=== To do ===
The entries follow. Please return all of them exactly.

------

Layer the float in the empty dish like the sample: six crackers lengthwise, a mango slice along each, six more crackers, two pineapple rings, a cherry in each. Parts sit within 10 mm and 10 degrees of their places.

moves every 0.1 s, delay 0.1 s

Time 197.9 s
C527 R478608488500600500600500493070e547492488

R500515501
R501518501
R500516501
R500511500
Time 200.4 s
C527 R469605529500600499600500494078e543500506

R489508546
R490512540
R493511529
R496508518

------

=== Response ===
Layer the float in the empty dish like the sample: six crackers lengthwise, a mango slice along each, six more crackers, two pineapple rings, a cherry in each. Parts sit within 10 mm and 10 degrees of their places.

moves every 0.1 s, delay 0.1 s

Time 197.9 s
C527 R478608488500600500600500493070e547492488

R500515501
R501518501
R500516501
R500511500
Time 200.4 s
C527 R469605529500600499600500494078e543500506

R489508546
R490512540
R493511529
R496508518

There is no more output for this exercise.